On the other hand, if we use the following configuration

Correlation Threshold: 0.8
Density Function: Minimum 
Density Threshold: 8
Existing Edge Threshold: 0
Size Threshold: Unbounded
Similarity Threshold: 1

all the snapshots are considered in the computation of the minimum density. Since the average degree of a clique is 0 in the snapshots where no edge of the clique exists, the minimum density of the clique is 0 as well. As a consequence, the algorithm finds no solution.

This example shows that the edge existing threshold is pivotal to account for situation where events that take place in the dynamic network exhibit themselves only in a small number of time instances.

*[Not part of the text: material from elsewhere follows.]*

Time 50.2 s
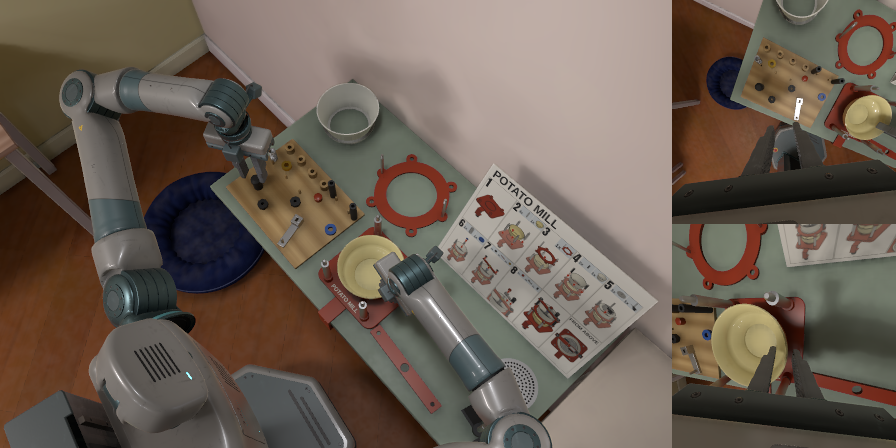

Finally, select the ring_uncor.csv dataset and the following configuration:

Correlation Threshold: 0.8
Density Function: Minimum 
Density Threshold: 8
Existing Edge Threshold: 1
Size Threshold: Unbounded
Similarity Threshold: 1

The ring_uncor.csv dataset is a connected graph created with the same procedure used to create ring.csv, but in this case, all the edges are associated with mutually independent existence strings. As a consequence, by using large correlation thresholds, the algorithm finds no solution, even though several highly dense groups of edges are present in the network. This is due to the fact that a dense correlated subgraph must have not only spatial compactness, but also temporal similarity.

On the other hand, by using the following configuration

Correlation Threshold: 0.3
Density Function: Minimum 
Density Threshold: 1
Existing Edge Threshold: 1
Size Threshold: Unbounded
Similarity Threshold: 1

we loosen the temporal requirement, and thus we can find a solution.

Similar results can be obtained by using the clustered.csv and clustered_uncor.csv datasets, which are connected graphs obtained by partitioning a set of 100 nodes into k groups each of size drawn from a normal distribution N(10,0.2), and then adding intra-cluster edges with probability 0.3 and inter-cluster edges with probability 0.2. In the first graphs, edges in the same group are associated with highly correlated existence strings, while in the second graph all the edges are associated with mutually independent existence strings.